How To Preprocess News Articles?

A typical news article scraped from Factiva is shown as follows:

A sample of WSJ news scraped from Factiva

All we need from news articles is author, date, title and the main text.

We first upload the PDFs into Google Drive under a specified directory. Then we read text from PDFs into a variable.

all_news = ""
news_for_analysis = []

for filename in os.listdir("/content/drive/My Drive/FINA4350/Article"):
  if filename.endswith(".pdf"): 
    with fitz.open(filename) as pdf:
      for page in pdf:
        all_news += page.get_text()

Note that some articles are very lengthy, it is not possible to separate one news from another using simply page number.

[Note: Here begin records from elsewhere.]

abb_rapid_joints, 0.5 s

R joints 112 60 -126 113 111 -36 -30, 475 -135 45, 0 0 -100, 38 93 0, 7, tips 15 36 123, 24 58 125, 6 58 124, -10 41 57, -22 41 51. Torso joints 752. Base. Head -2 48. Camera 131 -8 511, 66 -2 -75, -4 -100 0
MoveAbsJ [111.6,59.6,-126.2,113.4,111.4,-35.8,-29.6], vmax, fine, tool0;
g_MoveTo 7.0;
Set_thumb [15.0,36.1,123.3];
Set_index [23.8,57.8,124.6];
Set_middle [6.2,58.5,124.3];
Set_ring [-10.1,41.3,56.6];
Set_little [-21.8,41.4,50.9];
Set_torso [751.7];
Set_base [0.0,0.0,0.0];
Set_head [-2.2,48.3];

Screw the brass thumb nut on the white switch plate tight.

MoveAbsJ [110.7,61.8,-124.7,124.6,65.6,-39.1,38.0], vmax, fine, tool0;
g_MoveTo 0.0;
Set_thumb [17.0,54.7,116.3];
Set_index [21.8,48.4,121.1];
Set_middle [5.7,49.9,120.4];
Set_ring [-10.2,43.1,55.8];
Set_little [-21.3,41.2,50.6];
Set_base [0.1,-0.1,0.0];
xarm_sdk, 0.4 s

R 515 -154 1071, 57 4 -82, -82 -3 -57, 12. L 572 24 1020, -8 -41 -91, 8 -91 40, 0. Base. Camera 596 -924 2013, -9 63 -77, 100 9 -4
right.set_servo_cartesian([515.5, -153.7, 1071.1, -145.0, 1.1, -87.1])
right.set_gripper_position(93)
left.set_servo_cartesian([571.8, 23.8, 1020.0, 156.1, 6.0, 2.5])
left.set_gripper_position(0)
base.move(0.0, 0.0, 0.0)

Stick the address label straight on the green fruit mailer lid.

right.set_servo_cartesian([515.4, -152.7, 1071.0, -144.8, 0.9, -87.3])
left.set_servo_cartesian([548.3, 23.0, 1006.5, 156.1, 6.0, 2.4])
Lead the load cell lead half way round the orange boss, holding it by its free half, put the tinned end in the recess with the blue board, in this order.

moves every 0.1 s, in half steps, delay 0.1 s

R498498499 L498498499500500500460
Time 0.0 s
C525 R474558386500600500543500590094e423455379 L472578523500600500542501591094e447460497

However, note that whenever each article ends, there is a 'Document X' pattern where X is a combination of numbers and characters. Hence, we ask Python to separate news whenever it detects such patterns.

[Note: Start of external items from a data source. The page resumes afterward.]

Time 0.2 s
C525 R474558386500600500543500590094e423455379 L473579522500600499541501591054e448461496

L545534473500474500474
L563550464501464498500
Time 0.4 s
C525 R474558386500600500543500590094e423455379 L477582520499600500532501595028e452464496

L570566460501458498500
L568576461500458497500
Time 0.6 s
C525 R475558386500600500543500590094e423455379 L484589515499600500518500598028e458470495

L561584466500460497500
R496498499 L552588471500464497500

all_news_splitted = all_news.split('Document ')

for each_news in all_news_splitted:
  each_news = each_news[each_news.find('\n',1):]

Upon closer look, we observe that Factiva search result also outputs non-news article such as interview transcript, podcast, preview of news, amendments etc. Also, last page of PDFs also contains a 'search summary' which is irrelavant. Any text with word count under 500 words are unlikely to contain any meaningful content, or are non-news articles. The following code removes these texts.

all_news_cleaned_filtered = []

  if (len(each_news)) > 500:
    if (("Search Summary" not in each_news) and ('WSJ Pro Central Banking,' not in each_news) and ('WSJ Podcast Minute Briefing' not in each_news) and ("WSJ Blogs" not in each_news) and \
        ("WSJ Podcast What's News" not in each_news) and ("Transcript:" not in each_news) and ("Federal Reserve Readies More Aggressive Taper of Bond-Buying as Focus Turns to Inflation" not in each_news) and \
        ("Corrections & Amplifications\nCorrections & Amplifications\n" not in each_news)):
      all_news_cleaned_filtered.append(each_news)

After filtering out non-news articles, we proceed to clean up each individual articles. At the first line of some articles, it contains name of the news category (e.g. Central Banking, WSJ Pro, etc.). Language, disclaimer, word count, page number, time of publishing, contact of author, , identifiers, etc. They all need to be stripped to obtain relevant information, with the help of the 're' library.

for each_cleaned_filtered_news in all_news_cleaned_filtered:
    each_cleaned_filtered_news = each_cleaned_filtered_news.replace('License this article from Dow Jones Reprint Service', '').replace('Corrections & Amplifications', '')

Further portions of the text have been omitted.